Wisconsin, a state in the Midwestern United States, has a vast and diverse geography famous for its landforms created by glaciers during the Wisconsin glaciation 17,000 years ago. The state can be generally divided into five geographic regions—Lake Superior Lowland, Northern Highland, Central Plain, Eastern Ridges & Lowlands, and Western Upland. The southwestern part of the state, which was not covered by glaciers during the most recent ice age, is known as the Driftless Area.

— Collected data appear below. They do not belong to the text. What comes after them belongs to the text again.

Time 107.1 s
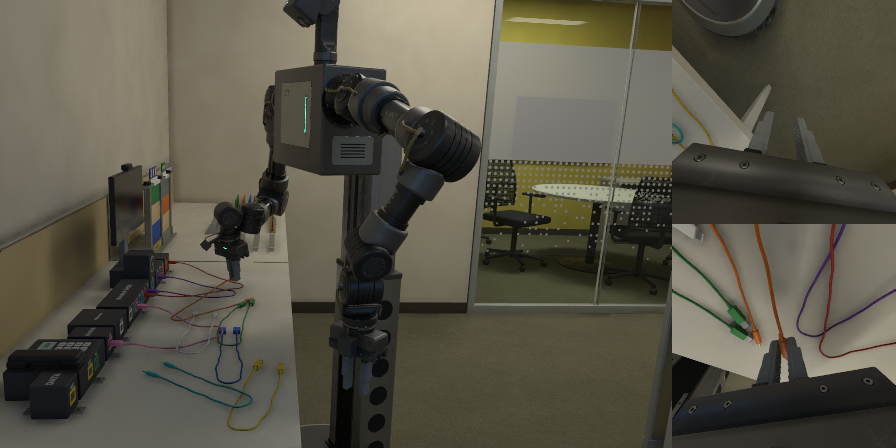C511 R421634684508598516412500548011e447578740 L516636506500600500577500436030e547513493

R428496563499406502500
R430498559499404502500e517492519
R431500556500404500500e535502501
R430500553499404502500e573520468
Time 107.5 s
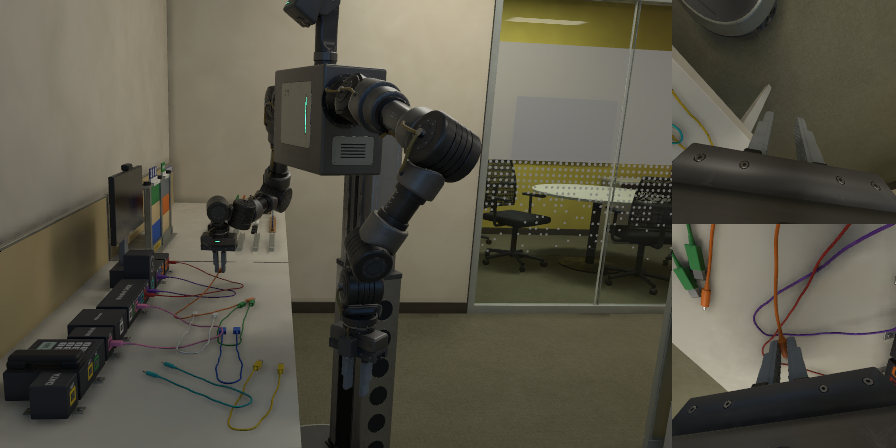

The Wisconsin glaciation formed the Wisconsin Dells, Devil's Lake, and the Kettle Moraine. A number of areas are protected in the state, including Devil's Lake State Park, the Apostle Islands National Lakeshore, and the Chequamegon–Nicolet National Forest.

Wisconsin has a humid continental climate across the entire state, with four distinct seasons. Temperatures typically range from a high of 80 °F in the summer months to a low of 5 °F in the winter months. The state is bounded by several rivers—the Mississippi, St. Croix, and Menominee rivers—and lakes Michigan and Superior. Wisconsin has an average elevation of 1050 ft, and is the 23rd-largest in the country, with an area of 65,496 sqmi.

== Location and size ==

Location of Wisconsin in the United States

Wisconsin is located in the East North Central United States, and is considered to be a part of the Midwest. The state has a total area of 65,496 sqmi, making it the 23rd largest U.S. State. Of this area, 17% is water, primarily Lake Michigan, Superior, and the many inland lakes in Wisconsin.

Wisconsin is bordered by Lake Superior and Michigan to the north; by Lake Michigan to the east; by Illinois to the south; by Iowa to the southwest and Minnesota to the northwest. A border dispute with Michigan was settled by two cases, both Wisconsin v. Michigan, in 1935 and 1936. The state's boundaries include the Mississippi and St. Croix Rivers in the west, and the Menominee and Montreal Rivers in the north. The state is in Central Time Zone (UTC-6).

The point farthest from the state border (94.24 mi) is about 15 mi southwest of Wausau at .

== Human geography ==

Wisconsin Municipalities map of counties, cities, villages, and towns.

As of the 2020 census, Wisconsin had a population of 5,893,718, and ranked 27th in the United States in population density. The center of population is located in Green Lake County, in the city of Markesan.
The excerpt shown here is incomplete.